- From: <bugzilla@jessica.w3.org>
- Date: Thu, 27 Oct 2011 22:54:31 +0000
- To: public-html@w3.org
http://www.w3.org/Bugs/Public/show_bug.cgi?id=14581
Summary: filing a separate feature request as requested in
http://www.w3.org/Bugs/Public/show_bug.cgi?id=14562
--- Please add support for multiline text. more people
than you think want to use graphics-manipulable text
on their canvas. As the graphics contact for
Product: HTML WG
Version: unspecified
Platform: Other
URL: http://www.whatwg.org/specs/web-apps/current-work/#top
OS/Version: other
Status: NEW
Severity: normal
Priority: P3
Component: HTML Canvas 2D Context (editor: Ian Hickson)
AssignedTo: ian@hixie.ch
ReportedBy: contributor@whatwg.org
QAContact: public-html-bugzilla@w3.org
CC: mike@w3.org, public-html-wg-issue-tracking@w3.org,
public-html@w3.org
Specification: http://www.w3.org/TR/2dcontext/
Multipage: http://www.whatwg.org/C#top
Complete: http://www.whatwg.org/c#top
Comment:
filing a separate feature request as requested in
http://www.w3.org/Bugs/Public/show_bug.cgi?id=14562
---
Please add support for multiline text. more people than you think want to use
graphics-manipulable text on their canvas.

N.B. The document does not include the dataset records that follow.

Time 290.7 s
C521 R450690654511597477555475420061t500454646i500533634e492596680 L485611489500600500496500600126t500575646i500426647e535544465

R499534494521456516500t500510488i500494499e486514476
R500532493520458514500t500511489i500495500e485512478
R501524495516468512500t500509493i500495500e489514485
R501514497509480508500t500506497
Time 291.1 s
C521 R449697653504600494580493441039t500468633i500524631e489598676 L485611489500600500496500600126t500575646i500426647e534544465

As the graphics contact for
canvas2D is expressly not a text element, please undo the decision to treat
text rasterised onto it the same as text intended for page placing, and treat
whitespace characters such as spaces and newlines as distinct instructions.

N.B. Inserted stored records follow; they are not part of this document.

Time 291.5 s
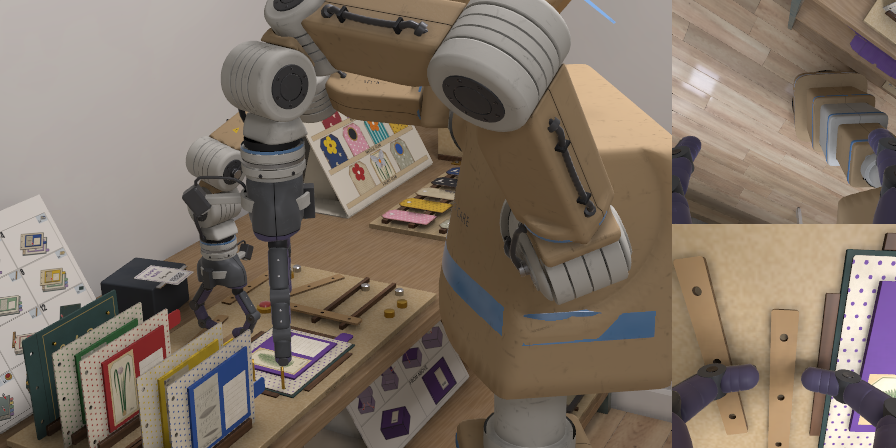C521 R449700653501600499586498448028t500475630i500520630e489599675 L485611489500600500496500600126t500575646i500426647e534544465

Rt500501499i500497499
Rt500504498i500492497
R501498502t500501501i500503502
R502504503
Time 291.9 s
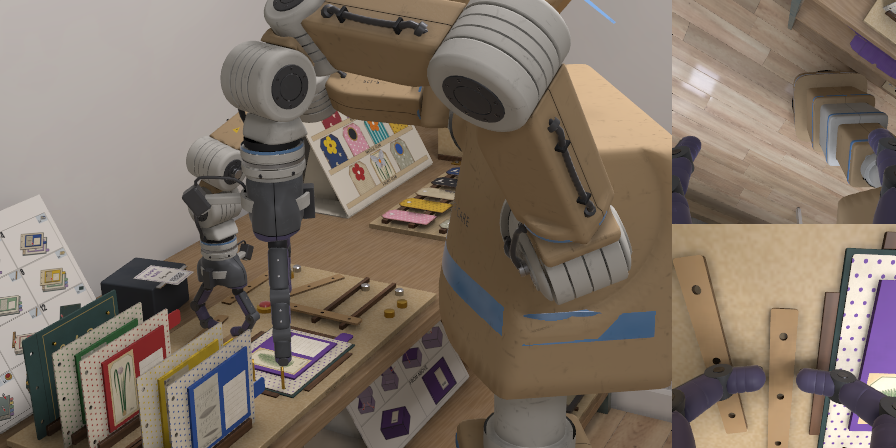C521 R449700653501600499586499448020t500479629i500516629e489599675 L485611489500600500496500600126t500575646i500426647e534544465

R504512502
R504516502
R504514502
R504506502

This will still not break work already done by people so far because they will
have implemented their workarounds to do exactly what a proper implementation
would do anyway.
In response to the comment that "if you need multiline text, you are almost
certainly misusing canvas for something that is better done either using
straight HTML and CSS, or at a pinch using SVG", this sounds like a comment
made under an assumption about text that is generally not true, and misses an
important distinction in what "text" means: there is a difference between
typographical text (i.e. the text you read and understand as representing a
language construct), and graphics based on text (i.e. using text as a pixel
stencil, using it for artistic purposes).
I wholly agree that the canvas is not for typographical text. We already have
HTML+CSS and even SVG, and we don't need yet another element for rendering
text for reading. But, thinking that thought through, this has as immediate
consequence that using the same constraints for text on a canvas as are in
place for typographical text on a webpage makes no sense. If canvas is not for
typographical text as part of a webpage, why implicitly pretend it's
typographical text on a webpage anyway by using those constraints?

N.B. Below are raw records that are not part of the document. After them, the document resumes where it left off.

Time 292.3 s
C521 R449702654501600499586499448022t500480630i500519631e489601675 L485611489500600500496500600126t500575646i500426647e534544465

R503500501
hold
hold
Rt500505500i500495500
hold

People who are used to working with rasterised text as graphics --expressly
NOT as typographical text-- from applications such as Photoshop, Paint.net,
The Gimp, etc. are used to the text being typeset the way they dictate it
(multiple spaces being multiple spaces, newlines acting as line breaks, etc.)
so that they can then manipulate the graphics context with that text firmly
rasterised on it, not acting as text at all, but as pixels that can be copied,
mixed, and overwritten.
Not all text is language. Sometimes (and definitely in raster graphics
contexts such as the 2d canvas) it's just a graphics primitive, and should
just be rendered as such.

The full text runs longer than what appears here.